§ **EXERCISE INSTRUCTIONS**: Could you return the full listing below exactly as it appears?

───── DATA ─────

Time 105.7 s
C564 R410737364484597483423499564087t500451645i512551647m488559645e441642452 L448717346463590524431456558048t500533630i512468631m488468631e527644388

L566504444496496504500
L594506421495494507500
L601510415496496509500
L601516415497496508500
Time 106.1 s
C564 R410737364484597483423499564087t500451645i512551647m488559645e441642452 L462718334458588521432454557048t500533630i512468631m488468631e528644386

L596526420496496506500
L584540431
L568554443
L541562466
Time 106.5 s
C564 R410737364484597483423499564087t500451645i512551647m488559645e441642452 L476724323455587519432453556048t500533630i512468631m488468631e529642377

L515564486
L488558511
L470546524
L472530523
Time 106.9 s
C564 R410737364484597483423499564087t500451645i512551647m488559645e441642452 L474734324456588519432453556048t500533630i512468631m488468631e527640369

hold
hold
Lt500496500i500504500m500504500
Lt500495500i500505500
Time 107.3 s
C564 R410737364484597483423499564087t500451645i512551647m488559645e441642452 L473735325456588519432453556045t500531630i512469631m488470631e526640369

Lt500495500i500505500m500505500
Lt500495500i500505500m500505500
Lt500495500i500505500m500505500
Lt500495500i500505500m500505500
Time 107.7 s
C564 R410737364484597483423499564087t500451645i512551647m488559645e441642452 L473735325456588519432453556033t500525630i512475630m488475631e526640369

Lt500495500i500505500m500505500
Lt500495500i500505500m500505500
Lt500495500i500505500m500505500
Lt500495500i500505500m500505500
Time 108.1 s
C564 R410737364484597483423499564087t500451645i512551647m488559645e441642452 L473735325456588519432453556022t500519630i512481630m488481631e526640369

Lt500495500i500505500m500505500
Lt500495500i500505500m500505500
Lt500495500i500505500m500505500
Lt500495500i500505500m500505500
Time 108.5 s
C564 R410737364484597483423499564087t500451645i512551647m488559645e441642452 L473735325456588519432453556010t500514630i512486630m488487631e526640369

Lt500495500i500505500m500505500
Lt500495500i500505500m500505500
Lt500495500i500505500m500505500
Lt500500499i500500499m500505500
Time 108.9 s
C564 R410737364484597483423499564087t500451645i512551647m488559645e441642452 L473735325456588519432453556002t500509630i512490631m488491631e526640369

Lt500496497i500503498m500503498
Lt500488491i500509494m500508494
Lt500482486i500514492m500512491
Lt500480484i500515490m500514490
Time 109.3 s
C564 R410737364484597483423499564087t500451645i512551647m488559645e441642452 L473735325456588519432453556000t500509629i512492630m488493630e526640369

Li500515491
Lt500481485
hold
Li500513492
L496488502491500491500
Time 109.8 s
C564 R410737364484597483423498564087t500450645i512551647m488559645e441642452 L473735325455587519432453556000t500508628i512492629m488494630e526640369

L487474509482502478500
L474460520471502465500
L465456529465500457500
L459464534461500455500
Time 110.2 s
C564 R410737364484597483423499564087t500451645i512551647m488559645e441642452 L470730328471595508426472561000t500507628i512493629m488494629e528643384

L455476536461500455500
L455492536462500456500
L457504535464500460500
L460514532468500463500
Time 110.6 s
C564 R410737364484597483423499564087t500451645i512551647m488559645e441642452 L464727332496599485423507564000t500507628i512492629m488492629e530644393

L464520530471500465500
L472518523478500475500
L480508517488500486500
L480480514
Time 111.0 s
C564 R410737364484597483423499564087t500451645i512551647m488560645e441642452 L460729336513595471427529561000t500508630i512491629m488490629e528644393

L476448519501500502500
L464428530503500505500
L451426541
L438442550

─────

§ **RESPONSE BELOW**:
Time 105.7 s
C564 R410737364484597483423499564087t500451645i512551647m488559645e441642452 L448717346463590524431456558048t500533630i512468631m488468631e527644388

L566504444496496504500
L594506421495494507500
L601510415496496509500
L601516415497496508500
Time 106.1 s
C564 R410737364484597483423499564087t500451645i512551647m488559645e441642452 L462718334458588521432454557048t500533630i512468631m488468631e528644386

L596526420496496506500
L584540431
L568554443
L541562466
Time 106.5 s
C564 R410737364484597483423499564087t500451645i512551647m488559645e441642452 L476724323455587519432453556048t500533630i512468631m488468631e529642377

L515564486
L488558511
L470546524
L472530523
Time 106.9 s
C564 R410737364484597483423499564087t500451645i512551647m488559645e441642452 L474734324456588519432453556048t500533630i512468631m488468631e527640369

hold
hold
Lt500496500i500504500m500504500
Lt500495500i500505500
Time 107.3 s
C564 R410737364484597483423499564087t500451645i512551647m488559645e441642452 L473735325456588519432453556045t500531630i512469631m488470631e526640369

Lt500495500i500505500m500505500
Lt500495500i500505500m500505500
Lt500495500i500505500m500505500
Lt500495500i500505500m500505500
Time 107.7 s
C564 R410737364484597483423499564087t500451645i512551647m488559645e441642452 L473735325456588519432453556033t500525630i512475630m488475631e526640369

Lt500495500i500505500m500505500
Lt500495500i500505500m500505500
Lt500495500i500505500m500505500
Lt500495500i500505500m500505500
Time 108.1 s
C564 R410737364484597483423499564087t500451645i512551647m488559645e441642452 L473735325456588519432453556022t500519630i512481630m488481631e526640369

Lt500495500i500505500m500505500
Lt500495500i500505500m500505500
Lt500495500i500505500m500505500
Lt500495500i500505500m500505500
Time 108.5 s
C564 R410737364484597483423499564087t500451645i512551647m488559645e441642452 L473735325456588519432453556010t500514630i512486630m488487631e526640369

Lt500495500i500505500m500505500
Lt500495500i500505500m500505500
Lt500495500i500505500m500505500
Lt500500499i500500499m500505500
Time 108.9 s
C564 R410737364484597483423499564087t500451645i512551647m488559645e441642452 L473735325456588519432453556002t500509630i512490631m488491631e526640369

Lt500496497i500503498m500503498
Lt500488491i500509494m500508494
Lt500482486i500514492m500512491
Lt500480484i500515490m500514490
Time 109.3 s
C564 R410737364484597483423499564087t500451645i512551647m488559645e441642452 L473735325456588519432453556000t500509629i512492630m488493630e526640369

Li500515491
Lt500481485
hold
Li500513492
L496488502491500491500
Time 109.8 s
C564 R410737364484597483423498564087t500450645i512551647m488559645e441642452 L473735325455587519432453556000t500508628i512492629m488494630e526640369

L487474509482502478500
L474460520471502465500
L465456529465500457500
L459464534461500455500
Time 110.2 s
C564 R410737364484597483423499564087t500451645i512551647m488559645e441642452 L470730328471595508426472561000t500507628i512493629m488494629e528643384

L455476536461500455500
L455492536462500456500
L457504535464500460500
L460514532468500463500
Time 110.6 s
C564 R410737364484597483423499564087t500451645i512551647m488559645e441642452 L464727332496599485423507564000t500507628i512492629m488492629e530644393

L464520530471500465500
L472518523478500475500
L480508517488500486500
L480480514
Time 111.0 s
C564 R410737364484597483423499564087t500451645i512551647m488560645e441642452 L460729336513595471427529561000t500508630i512491629m488490629e528644393

L476448519501500502500
L464428530503500505500
L451426541
L438442550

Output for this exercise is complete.